The work that Turing was doing was highly confidential and his actions were minutely scrutinized thus his proclivity for the company of young boys was known but due to the need for his genius were tolerated during the war. After the war while working as a lecturer in what was to become computer science, a robbery at his home led to police intervention by Detective Ross and Turing being honest about his engaging in what at that time was called “gross indecency” was sentenced to either prison or submitting to chemical castration. He sought the later and in 1954 committed suicide.

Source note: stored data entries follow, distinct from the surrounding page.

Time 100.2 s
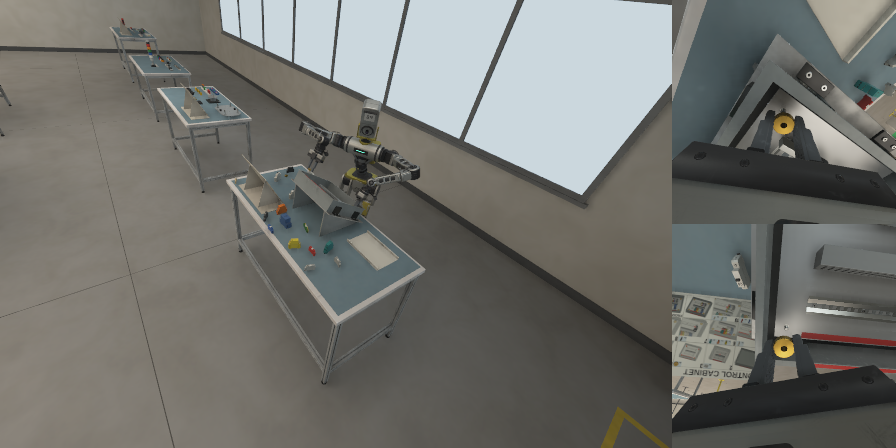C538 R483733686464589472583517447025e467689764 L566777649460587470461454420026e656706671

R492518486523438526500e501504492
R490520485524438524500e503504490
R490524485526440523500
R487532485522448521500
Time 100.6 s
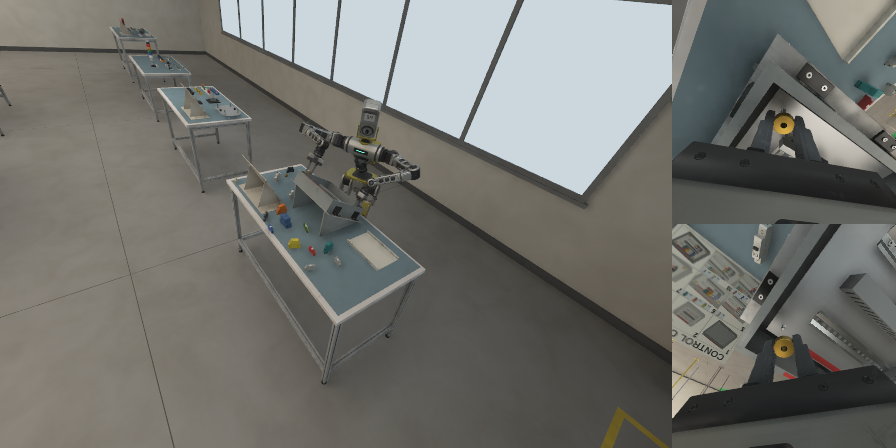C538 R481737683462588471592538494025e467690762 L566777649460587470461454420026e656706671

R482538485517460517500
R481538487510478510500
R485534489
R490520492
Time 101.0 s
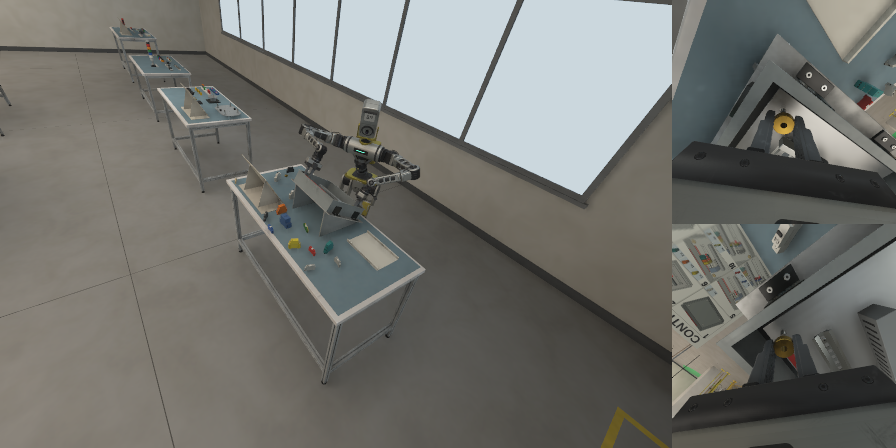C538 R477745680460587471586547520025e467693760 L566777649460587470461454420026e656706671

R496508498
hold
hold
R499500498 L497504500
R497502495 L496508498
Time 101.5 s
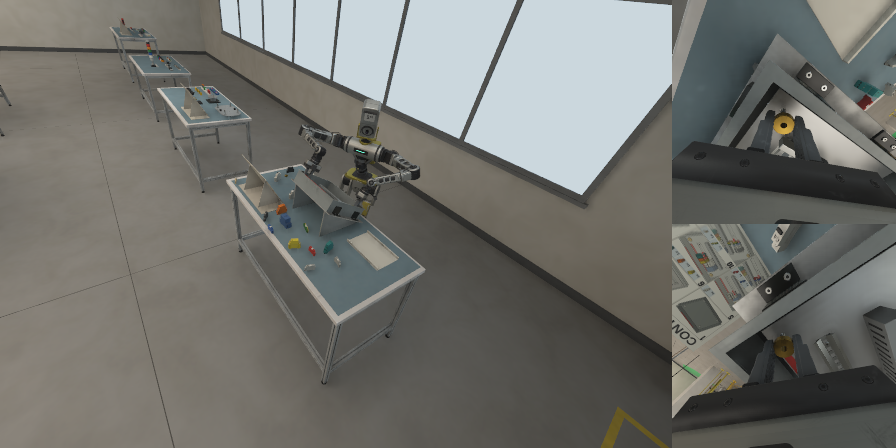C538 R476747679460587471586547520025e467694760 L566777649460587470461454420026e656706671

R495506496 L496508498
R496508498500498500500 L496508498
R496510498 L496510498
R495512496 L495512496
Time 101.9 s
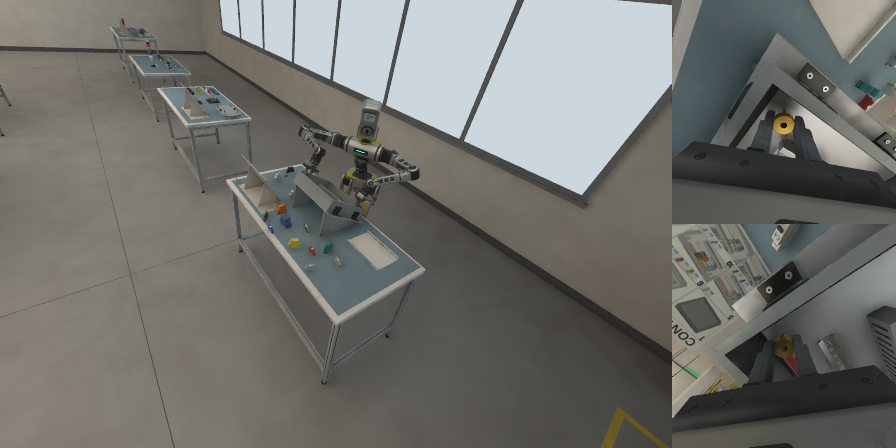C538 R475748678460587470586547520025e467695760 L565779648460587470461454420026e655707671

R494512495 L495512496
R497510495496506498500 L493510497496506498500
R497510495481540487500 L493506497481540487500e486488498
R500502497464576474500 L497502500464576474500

Fisher’s performance as Turing is a tour de force as he shifts from adulthood to public school student, from insecurity with Pat to defiance of co-worker Dillwyn and then confusion in his love for the young hustler Ron. Patrick Ross gives a touch of empathy to his interrogation of Turing while being perplexed by Turing’s honesty in confessing to his relationship with Ron.  Val Henrickson is a true professional with beautiful underplaying of the elder Dillwyn Knox and Heren Patel’s shift from school boy to Greek rent boy is laudable. Celia Maurice and Gloria McDonald perform admirably in this male dominated milieu.

The major gut wrenching theme is the unvarnished inhumanity of anti-homosexual laws that were in effect as late as the 1960s in Great Britain that lead to an early death of a man whose work saved thousands of lives. In 2009 he posthumously received an official public apology and in 2013 a pardon from Queen Elizabeth.

CAST: Kevin Copps (John Smith); John Fisher (Alan Turing); Val Hendrixson (Dillwyn Knox); Celia Maurice (Sara Turing; Gloria McDonald (Pat Green); Heren Patel (Christopher Morcom/Nikos); Patrick Ross (Mick Ross); Frank Wang (Ron Miller).

Technical credits: Lighting & Scenic Design: Jon Wai-keung Lowe; Costumes:
Lara Rempel; Sound Design: Colin Johnson/Anthony Jue; Photos by David Wilson.
Directed by John Fisher.

Recommendation: A should see. (Be advised it is open seating).

Kedar K. Adour, MD

Courtesy of www.theatreworldinternetmagazine.com.